Wall Street prices out war damage amid stock records
Source: bloomberg.com
TL;DR
- Wall Street traders price out limited damage from the ongoing US-Iran war as major indexes hit fresh records.
- S&P 500 closes at 7,022.95, up 0.8% and above its prior January peak after erasing nearly 10% war-related drop.
- Markets bet on quick resolution and oil flow resumption despite strategists' warnings of lasting economic scars.
The story at a glance
Wall Street rushes to adjust prices lower for war damage from the US-Iran conflict, pushing the S&P 500 and Nasdaq to record highs amid ceasefire hopes. Traders, retail investors, and strategists at firms like Morgan Stanley cite resilient earnings and expected de-escalation. This comes now as the war enters its seventh week, with recent truce signals and Strait of Hormuz talks easing oil fears. The S&P 500 had corrected nearly 10% in late March before rebounding over 10%.
Key points
- S&P 500 rises 0.8% to 7,022.95, first close above 7,000 and eclipsing January record; Nasdaq up 1.6% to 24,016.

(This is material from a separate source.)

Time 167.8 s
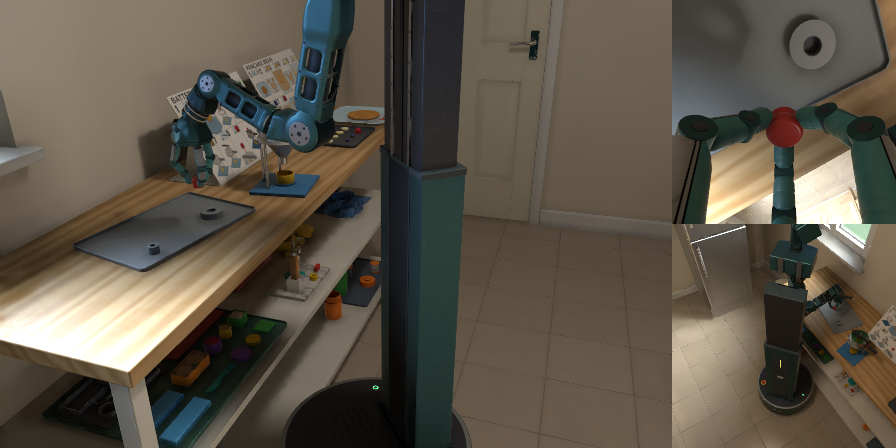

- Indexes recover all losses since late February war start, up more than 10% from March low in two weeks on peace bets.[[1]](https://www.bloomberg.com/news/articles/2026-04-16/retail-traders-look-past-war-angst-and-race-back-into-stocks)[[2]](https://www.bnnbloomberg.ca/markets/dow-jones/2026/04/15/wall-street-flirts-with-a-record-after-adding-to-its-weekslong-rally)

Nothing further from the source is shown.